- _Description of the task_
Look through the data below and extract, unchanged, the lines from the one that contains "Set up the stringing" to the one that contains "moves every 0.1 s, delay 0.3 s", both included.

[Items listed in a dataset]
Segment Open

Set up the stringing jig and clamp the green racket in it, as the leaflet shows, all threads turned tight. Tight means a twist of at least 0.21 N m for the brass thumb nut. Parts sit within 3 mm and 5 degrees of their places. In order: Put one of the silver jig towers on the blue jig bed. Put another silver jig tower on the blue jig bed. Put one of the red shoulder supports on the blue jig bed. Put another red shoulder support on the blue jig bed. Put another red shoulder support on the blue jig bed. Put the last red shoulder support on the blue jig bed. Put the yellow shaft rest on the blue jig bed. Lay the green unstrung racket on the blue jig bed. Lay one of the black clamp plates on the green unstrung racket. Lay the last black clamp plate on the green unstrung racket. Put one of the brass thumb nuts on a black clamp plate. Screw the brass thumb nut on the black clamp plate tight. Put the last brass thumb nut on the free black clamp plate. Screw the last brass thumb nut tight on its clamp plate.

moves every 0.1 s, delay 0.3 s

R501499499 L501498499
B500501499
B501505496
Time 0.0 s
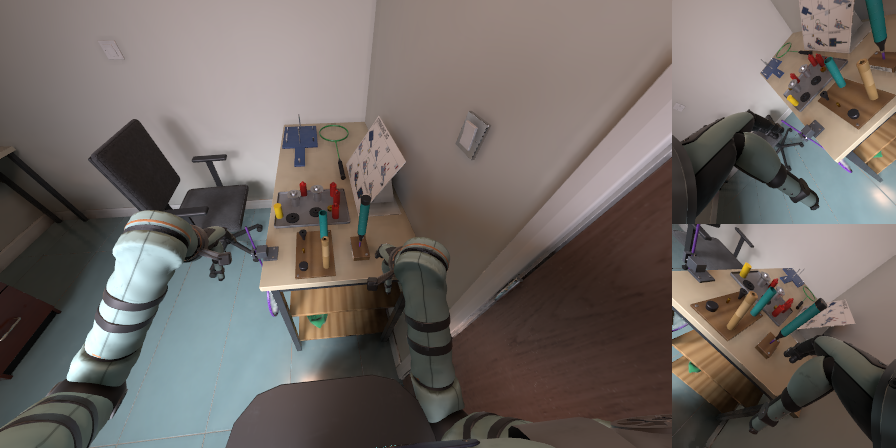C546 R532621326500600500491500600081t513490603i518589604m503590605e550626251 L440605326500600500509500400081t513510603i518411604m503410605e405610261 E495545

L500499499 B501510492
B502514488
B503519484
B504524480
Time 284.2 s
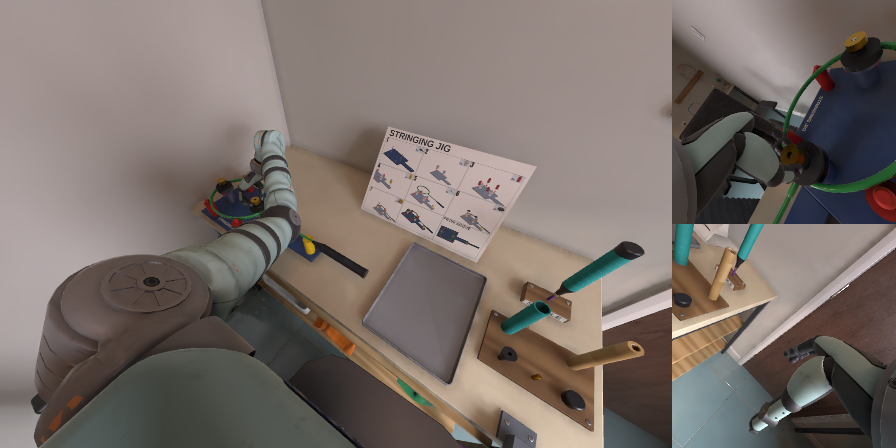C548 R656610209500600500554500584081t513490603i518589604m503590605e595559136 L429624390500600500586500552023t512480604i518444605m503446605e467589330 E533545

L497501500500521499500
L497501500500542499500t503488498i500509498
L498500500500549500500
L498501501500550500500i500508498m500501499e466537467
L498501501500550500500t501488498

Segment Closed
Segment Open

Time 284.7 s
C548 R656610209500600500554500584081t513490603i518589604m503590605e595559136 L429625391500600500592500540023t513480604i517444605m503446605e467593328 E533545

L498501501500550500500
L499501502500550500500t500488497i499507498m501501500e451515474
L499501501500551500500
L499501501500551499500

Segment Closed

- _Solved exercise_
Set up the stringing jig and clamp the green racket in it, as the leaflet shows, all threads turned tight. Tight means a twist of at least 0.21 N m for the brass thumb nut. Parts sit within 3 mm and 5 degrees of their places. In order: Put one of the silver jig towers on the blue jig bed. Put another silver jig tower on the blue jig bed. Put one of the red shoulder supports on the blue jig bed. Put another red shoulder support on the blue jig bed. Put another red shoulder support on the blue jig bed. Put the last red shoulder support on the blue jig bed. Put the yellow shaft rest on the blue jig bed. Lay the green unstrung racket on the blue jig bed. Lay one of the black clamp plates on the green unstrung racket. Lay the last black clamp plate on the green unstrung racket. Put one of the brass thumb nuts on a black clamp plate. Screw the brass thumb nut on the black clamp plate tight. Put the last brass thumb nut on the free black clamp plate. Screw the last brass thumb nut tight on its clamp plate.

moves every 0.1 s, delay 0.3 s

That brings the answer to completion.